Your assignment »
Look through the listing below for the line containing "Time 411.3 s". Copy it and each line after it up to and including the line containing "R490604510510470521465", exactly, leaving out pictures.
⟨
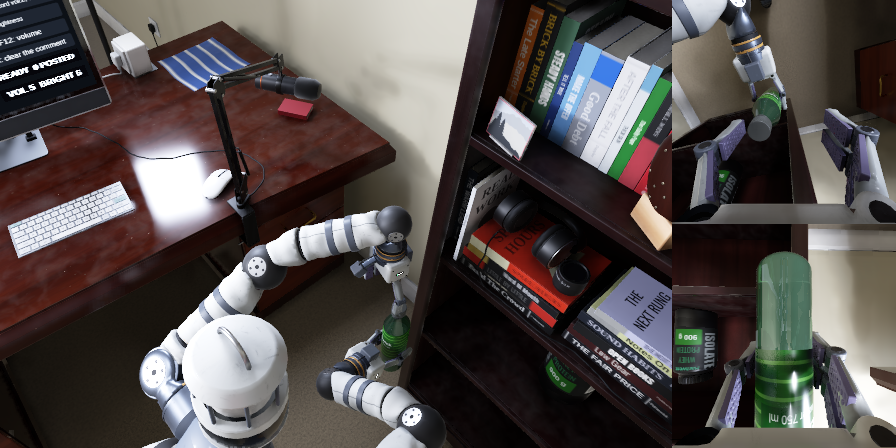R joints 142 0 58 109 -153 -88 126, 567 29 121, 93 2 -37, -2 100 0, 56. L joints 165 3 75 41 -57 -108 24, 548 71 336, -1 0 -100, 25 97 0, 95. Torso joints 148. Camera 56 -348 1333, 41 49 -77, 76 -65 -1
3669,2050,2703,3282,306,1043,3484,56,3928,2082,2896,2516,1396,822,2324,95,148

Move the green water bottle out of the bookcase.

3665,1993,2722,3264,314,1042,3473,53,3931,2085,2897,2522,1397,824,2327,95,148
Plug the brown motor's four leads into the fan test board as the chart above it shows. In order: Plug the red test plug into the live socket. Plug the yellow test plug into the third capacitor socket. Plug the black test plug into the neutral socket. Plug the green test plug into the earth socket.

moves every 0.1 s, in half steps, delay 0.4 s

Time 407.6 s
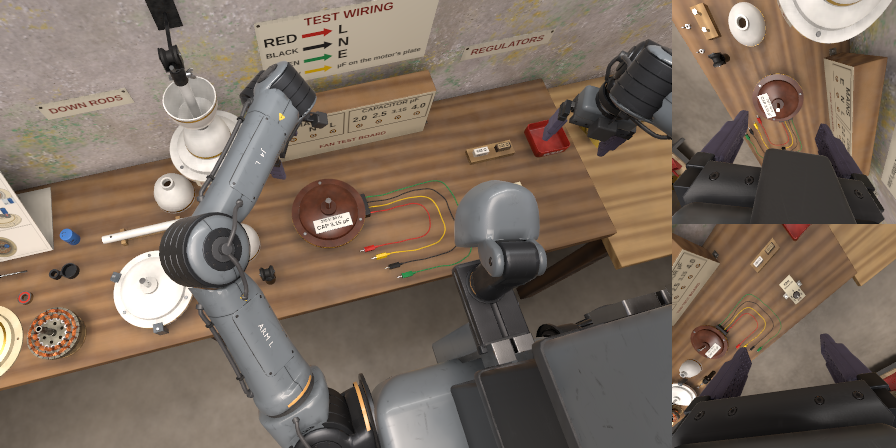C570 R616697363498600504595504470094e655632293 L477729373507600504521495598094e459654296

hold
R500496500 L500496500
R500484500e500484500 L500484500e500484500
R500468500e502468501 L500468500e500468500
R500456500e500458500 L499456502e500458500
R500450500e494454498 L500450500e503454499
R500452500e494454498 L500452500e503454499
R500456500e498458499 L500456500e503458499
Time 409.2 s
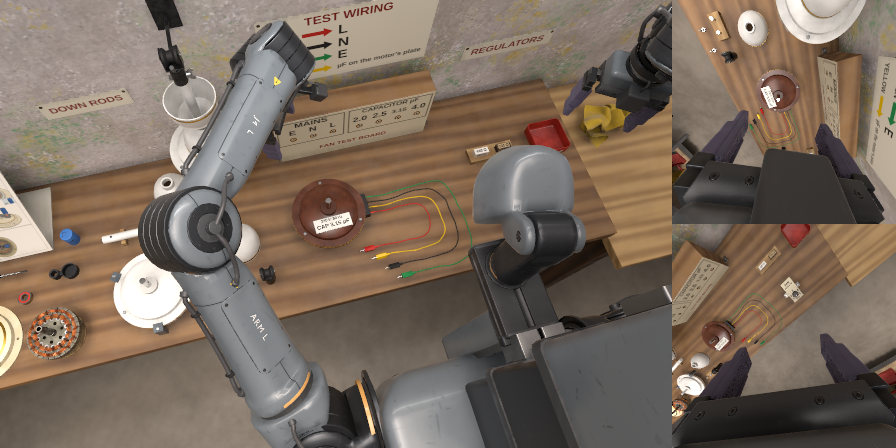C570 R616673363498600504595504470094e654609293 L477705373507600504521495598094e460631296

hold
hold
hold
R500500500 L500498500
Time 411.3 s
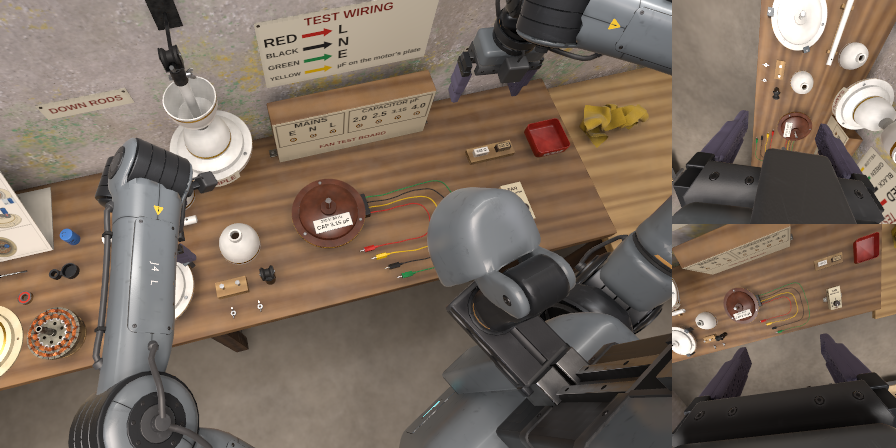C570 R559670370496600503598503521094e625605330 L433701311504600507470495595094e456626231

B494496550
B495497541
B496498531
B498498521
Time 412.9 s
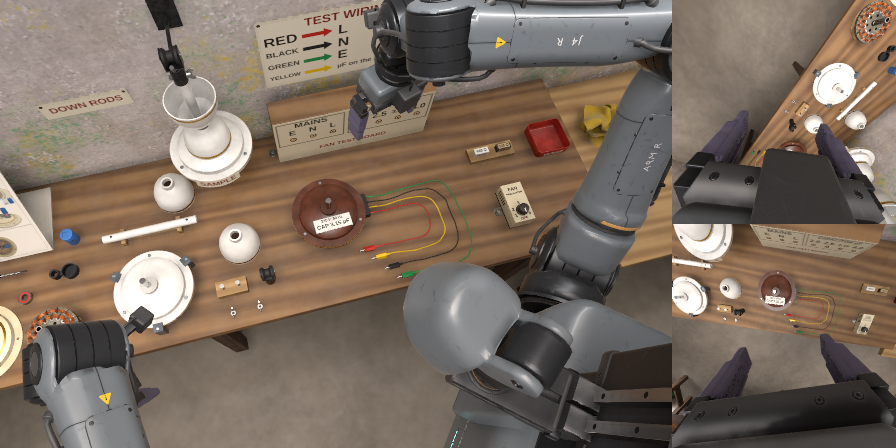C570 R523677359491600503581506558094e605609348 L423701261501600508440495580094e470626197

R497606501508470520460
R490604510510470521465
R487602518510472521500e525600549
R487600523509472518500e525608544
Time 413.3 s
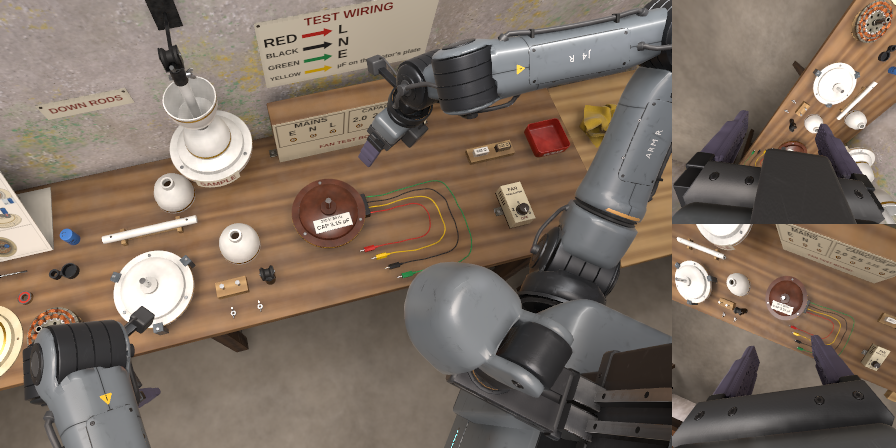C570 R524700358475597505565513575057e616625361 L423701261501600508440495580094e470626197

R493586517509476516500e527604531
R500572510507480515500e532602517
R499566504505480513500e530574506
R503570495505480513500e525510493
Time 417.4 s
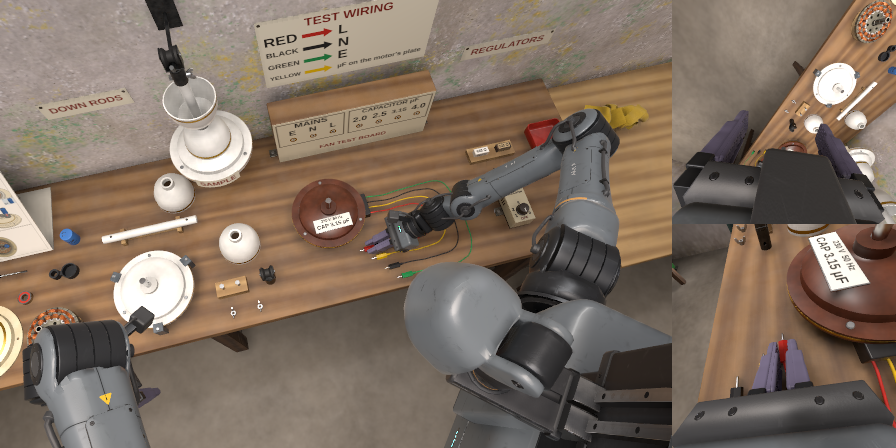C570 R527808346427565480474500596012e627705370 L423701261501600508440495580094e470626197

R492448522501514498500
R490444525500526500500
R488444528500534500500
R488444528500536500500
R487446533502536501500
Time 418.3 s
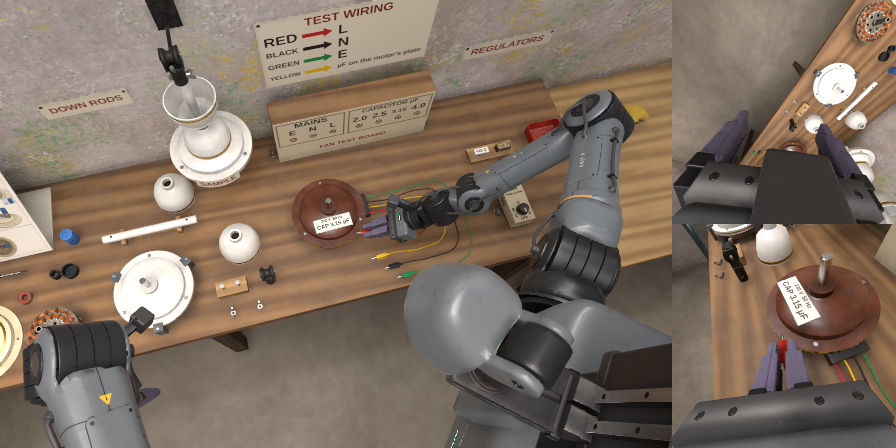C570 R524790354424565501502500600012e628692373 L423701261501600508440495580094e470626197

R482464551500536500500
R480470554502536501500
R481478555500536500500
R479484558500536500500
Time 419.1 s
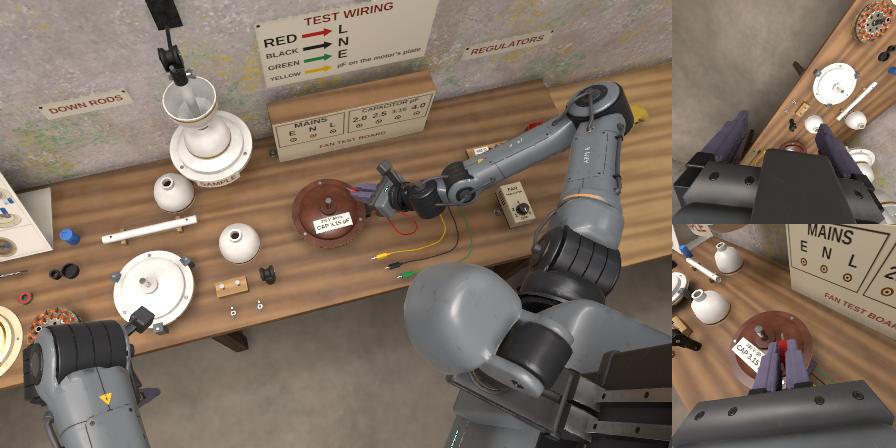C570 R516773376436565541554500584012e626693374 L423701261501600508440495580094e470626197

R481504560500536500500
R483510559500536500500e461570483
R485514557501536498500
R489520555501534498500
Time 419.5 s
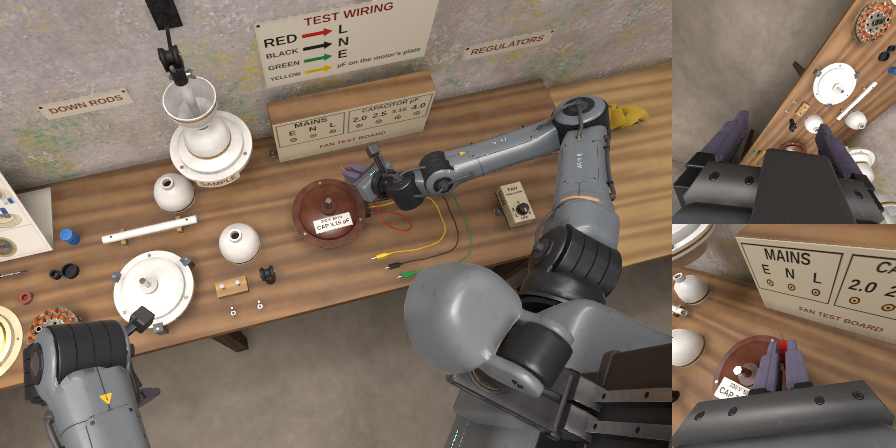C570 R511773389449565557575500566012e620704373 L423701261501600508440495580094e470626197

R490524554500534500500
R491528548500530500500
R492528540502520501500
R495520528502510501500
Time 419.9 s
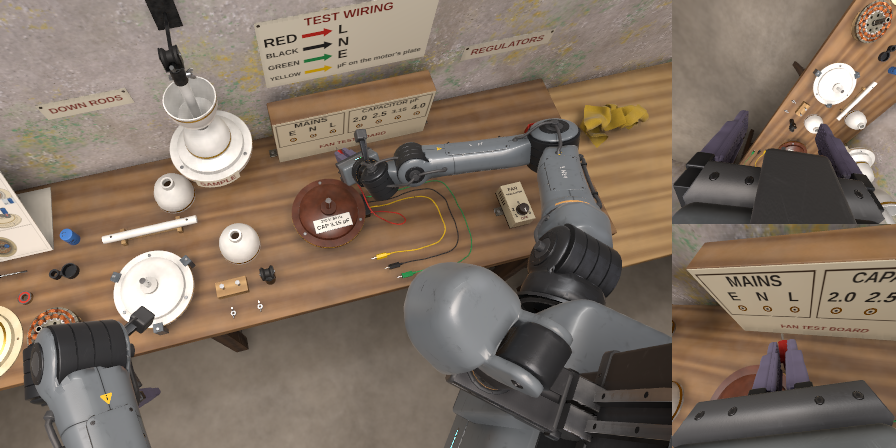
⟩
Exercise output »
Time 411.3 s
C570 R559670370496600503598503521094e625605330 L433701311504600507470495595094e456626231

B494496550
B495497541
B496498531
B498498521
Time 412.9 s
C570 R523677359491600503581506558094e605609348 L423701261501600508440495580094e470626197

R497606501508470520460
R490604510510470521465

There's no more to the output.